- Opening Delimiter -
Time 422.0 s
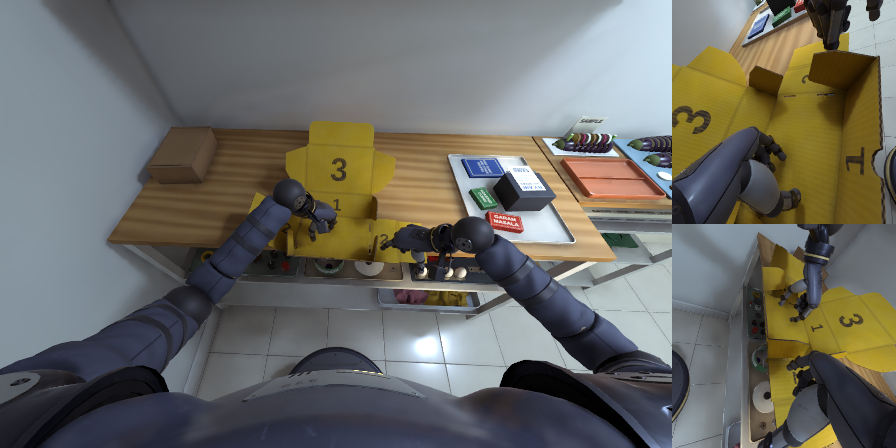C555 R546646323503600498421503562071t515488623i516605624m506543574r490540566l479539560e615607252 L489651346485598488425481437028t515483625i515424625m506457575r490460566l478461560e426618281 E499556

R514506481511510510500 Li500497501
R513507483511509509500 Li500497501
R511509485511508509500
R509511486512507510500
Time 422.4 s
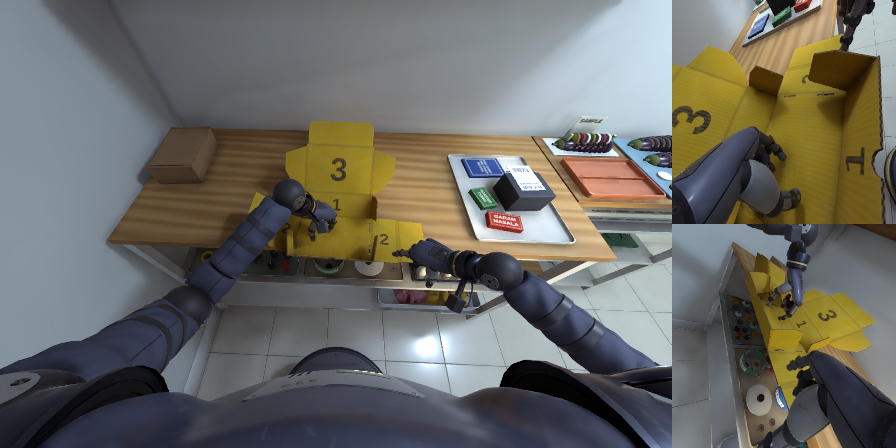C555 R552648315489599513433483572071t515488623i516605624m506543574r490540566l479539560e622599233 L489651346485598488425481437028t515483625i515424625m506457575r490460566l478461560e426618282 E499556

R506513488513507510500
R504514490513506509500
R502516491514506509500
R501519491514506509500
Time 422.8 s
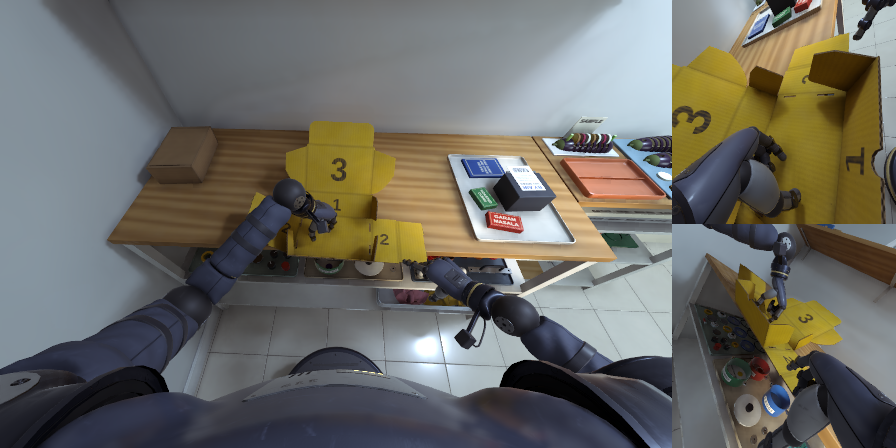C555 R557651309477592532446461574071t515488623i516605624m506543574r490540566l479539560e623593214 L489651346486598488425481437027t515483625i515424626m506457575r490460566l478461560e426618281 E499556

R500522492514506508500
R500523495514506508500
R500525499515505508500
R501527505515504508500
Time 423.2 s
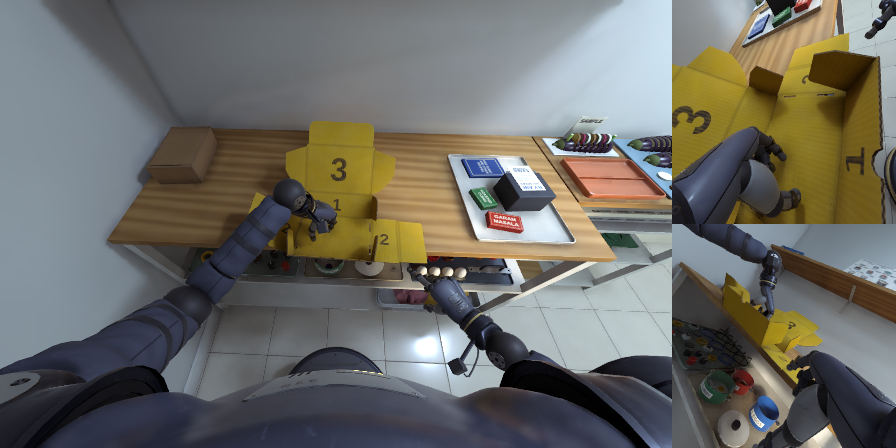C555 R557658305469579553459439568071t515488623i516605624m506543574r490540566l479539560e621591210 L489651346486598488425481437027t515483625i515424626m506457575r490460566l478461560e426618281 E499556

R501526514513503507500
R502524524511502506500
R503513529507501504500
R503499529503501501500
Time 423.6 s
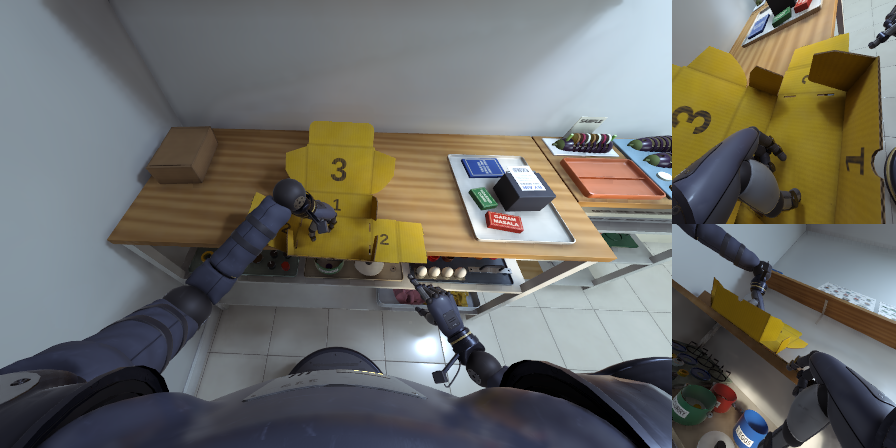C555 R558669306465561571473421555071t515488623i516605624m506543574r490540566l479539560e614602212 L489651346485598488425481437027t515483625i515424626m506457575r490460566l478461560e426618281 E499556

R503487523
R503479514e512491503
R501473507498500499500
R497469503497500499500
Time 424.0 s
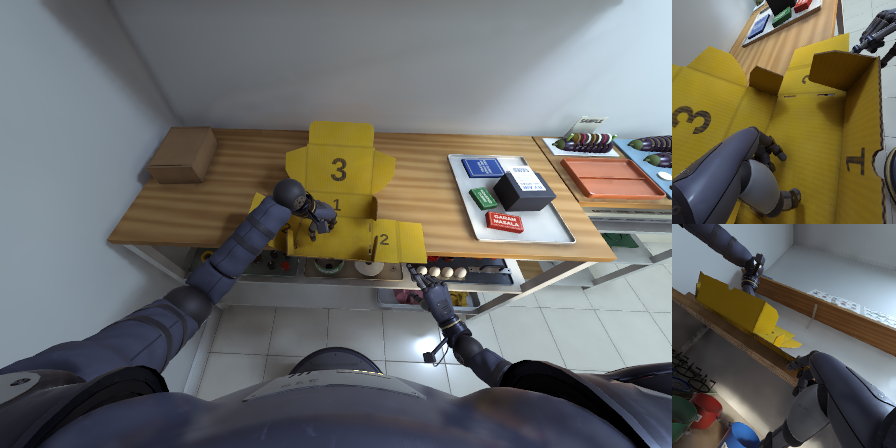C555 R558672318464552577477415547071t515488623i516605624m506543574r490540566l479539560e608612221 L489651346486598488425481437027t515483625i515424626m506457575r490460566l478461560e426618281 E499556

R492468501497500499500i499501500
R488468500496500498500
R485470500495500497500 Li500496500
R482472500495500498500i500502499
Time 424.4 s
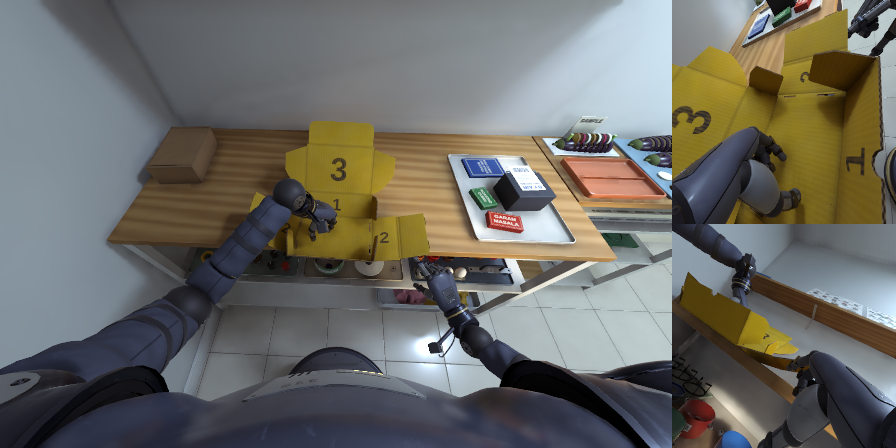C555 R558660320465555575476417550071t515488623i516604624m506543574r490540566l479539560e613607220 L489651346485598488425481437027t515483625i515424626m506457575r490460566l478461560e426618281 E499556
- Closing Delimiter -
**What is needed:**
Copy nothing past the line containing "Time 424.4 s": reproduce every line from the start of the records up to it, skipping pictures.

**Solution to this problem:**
Time 422.0 s
C555 R546646323503600498421503562071t515488623i516605624m506543574r490540566l479539560e615607252 L489651346485598488425481437028t515483625i515424625m506457575r490460566l478461560e426618281 E499556

R514506481511510510500 Li500497501
R513507483511509509500 Li500497501
R511509485511508509500
R509511486512507510500
Time 422.4 s
C555 R552648315489599513433483572071t515488623i516605624m506543574r490540566l479539560e622599233 L489651346485598488425481437028t515483625i515424625m506457575r490460566l478461560e426618282 E499556

R506513488513507510500
R504514490513506509500
R502516491514506509500
R501519491514506509500
Time 422.8 s
C555 R557651309477592532446461574071t515488623i516605624m506543574r490540566l479539560e623593214 L489651346486598488425481437027t515483625i515424626m506457575r490460566l478461560e426618281 E499556

R500522492514506508500
R500523495514506508500
R500525499515505508500
R501527505515504508500
Time 423.2 s
C555 R557658305469579553459439568071t515488623i516605624m506543574r490540566l479539560e621591210 L489651346486598488425481437027t515483625i515424626m506457575r490460566l478461560e426618281 E499556

R501526514513503507500
R502524524511502506500
R503513529507501504500
R503499529503501501500
Time 423.6 s
C555 R558669306465561571473421555071t515488623i516605624m506543574r490540566l479539560e614602212 L489651346485598488425481437027t515483625i515424626m506457575r490460566l478461560e426618281 E499556

R503487523
R503479514e512491503
R501473507498500499500
R497469503497500499500
Time 424.0 s
C555 R558672318464552577477415547071t515488623i516605624m506543574r490540566l479539560e608612221 L489651346486598488425481437027t515483625i515424626m506457575r490460566l478461560e426618281 E499556

R492468501497500499500i499501500
R488468500496500498500
R485470500495500497500 Li500496500
R482472500495500498500i500502499
Time 424.4 s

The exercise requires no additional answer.